Zhiping Yu, Ph.D., is a Professor at the School of Integrated Circuits, Tsinghua University, Beijing. He is an IEEE Life Fellow with over 400 published papers on subjects related to ICCAD, nanoelectronics, and RF circuit design.

1Introduction

1.1 Phase‐Lock Technique

A basic concept of a phase‐locked feedback system for frequency generation was proposed in the early 1930s, but the use of a phase‐locked loop (PLL) circuit for mass production began with analog television systems in the 1940s. Since then, the PLL has been one of the most critical building blocks in modern communication IC systems, covering both wireless and wireline applications.

What is the main function of the PLL? From the name and a block diagram shown in Fig. 1.1, it can be deduced that it is the loop that performs a phase lock between a reference clock and an output clock. In the coherent communication systems that use the amplitude and phase information of a signal for modulation and demodulation, interestingly, the phase‐lock has not been the primary goal of the PLL in most cases. Let us look at some descriptions of the PLL in other books.

A circuit synchronizing an output signal (generated by an oscillator) with a reference or input signal in frequency as well as in phase [Best].

A circuit that synchronizes the signal from an oscillator with a second input signal, so that they operate at the same frequency [Egan].

When the loop is (phase) locked, the control voltage sets the average frequency of the oscillator exactly equal to the average frequency of the input signal [Gardner].

Basically, an oscillator whose frequency is locked onto some frequency component of an input signal, which is done with a feedback control loop [Wolaver].

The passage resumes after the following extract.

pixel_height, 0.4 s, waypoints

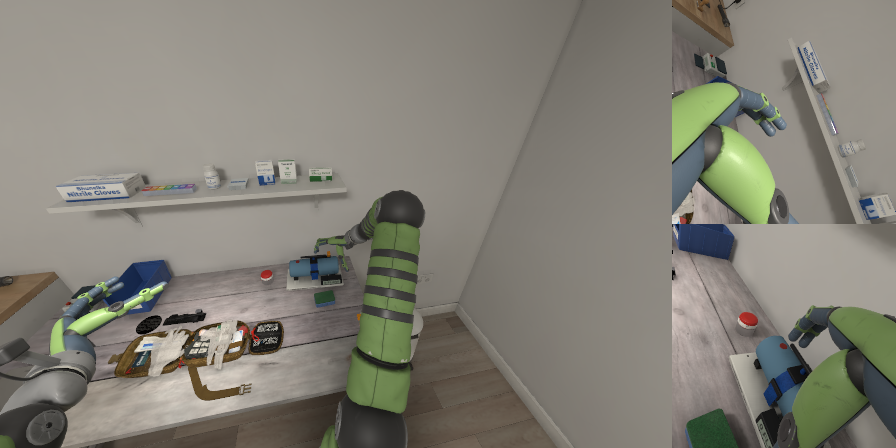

The first description addresses the basic function of the PLL both in phase and frequency domains. In the second or the third description, the goal of the PLL is to achieve the same frequency as the input frequency by using a phase‐lock technique. In the last description, the phase lock was not even mentioned, and the PLL was simply defined as an oscillator whose frequency is locked to the input frequency. As implied by those descriptions, we can see that the primary goal of the PLL is not the phase‐lock but the frequency‐lock. This is because the frequency offset between an input signal and a local oscillator in the coherent receiver system is much more serious than the phase offset problem.

Figure 1.1 Accurate frequency control by a phase‐lock technique.

If the main goal of the PLL is to achieve the frequency‐lock, we may wonder if a frequency‐locked loop (FLL) should be used instead of the PLL. The reason is that the FLL still generates a static frequency error if there exist circuit mismatches, a limited loop gain at DC, or a limited resolution in a frequency detector. To the contrary, the PLL generates a static phase error rather than the frequency error in the presence of a limited loop gain at DC or imperfect matching in a phase detector circuit. Since the frequency error fe is the derivative of the phase error θe, the PLL always achieves a zero‐frequency error even with the presence of a static phase error illustrated in Fig. 1.1. In other words, the PLL guarantees that the accuracy of an output frequency is the same as that of a source frequency based on the phase‐lock technique. From that point of view, the PLL can be referred as a phase‐locking loop rather than the phase‐locked loop since the phase‐lock is not the goal but an active method to achieve the frequency‐lock. This explains why the PLL has been dominantly employed in the coherent communication system where the frequency offset between a carrier and a local oscillator is critical. When the PLL is used for frequency generation, we may regard the PLL as the oscillator circuit that generates an adaptive DC control voltage Vctr to an internal voltage‐controlled oscillator (VCO) so that a stable output frequency is maintained over process‐voltage‐temperature (PVT) variations as depicted in Fig. 1.1.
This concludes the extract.